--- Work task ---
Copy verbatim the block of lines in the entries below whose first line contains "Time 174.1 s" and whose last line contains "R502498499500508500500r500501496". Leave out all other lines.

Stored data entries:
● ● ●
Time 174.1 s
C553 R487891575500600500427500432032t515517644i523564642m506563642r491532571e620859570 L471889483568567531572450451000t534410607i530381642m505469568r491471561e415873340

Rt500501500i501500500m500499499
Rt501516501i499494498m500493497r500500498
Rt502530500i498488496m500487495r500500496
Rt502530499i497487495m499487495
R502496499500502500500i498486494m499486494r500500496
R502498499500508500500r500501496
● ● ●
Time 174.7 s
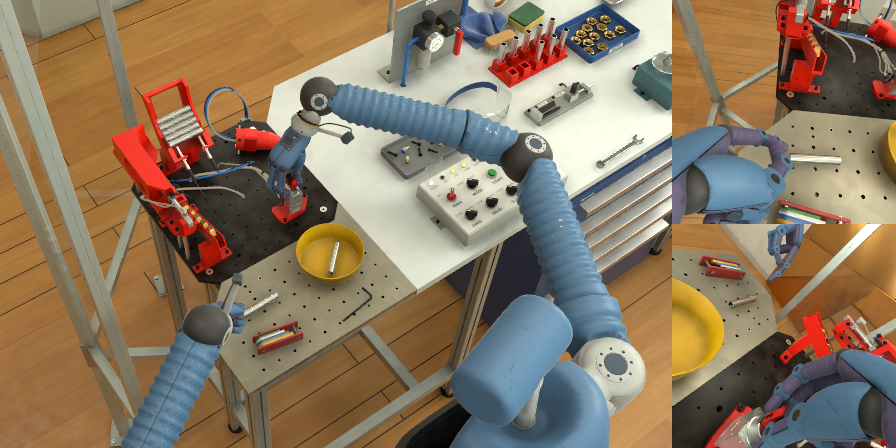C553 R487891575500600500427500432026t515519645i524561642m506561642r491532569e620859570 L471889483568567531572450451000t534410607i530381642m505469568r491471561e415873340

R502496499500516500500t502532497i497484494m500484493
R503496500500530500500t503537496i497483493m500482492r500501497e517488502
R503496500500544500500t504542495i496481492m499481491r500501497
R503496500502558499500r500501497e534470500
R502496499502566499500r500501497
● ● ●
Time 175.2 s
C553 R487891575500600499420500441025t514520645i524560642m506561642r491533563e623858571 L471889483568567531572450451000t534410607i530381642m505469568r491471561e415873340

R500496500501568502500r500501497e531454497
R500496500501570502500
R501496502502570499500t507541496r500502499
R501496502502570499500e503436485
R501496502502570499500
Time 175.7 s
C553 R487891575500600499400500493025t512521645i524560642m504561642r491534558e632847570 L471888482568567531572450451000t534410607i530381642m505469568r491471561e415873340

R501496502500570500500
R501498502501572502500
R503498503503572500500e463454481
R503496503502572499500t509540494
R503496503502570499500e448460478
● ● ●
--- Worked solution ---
Time 174.1 s
C553 R487891575500600500427500432032t515517644i523564642m506563642r491532571e620859570 L471889483568567531572450451000t534410607i530381642m505469568r491471561e415873340

Rt500501500i501500500m500499499
Rt501516501i499494498m500493497r500500498
Rt502530500i498488496m500487495r500500496
Rt502530499i497487495m499487495
R502496499500502500500i498486494m499486494r500500496
R502498499500508500500r500501496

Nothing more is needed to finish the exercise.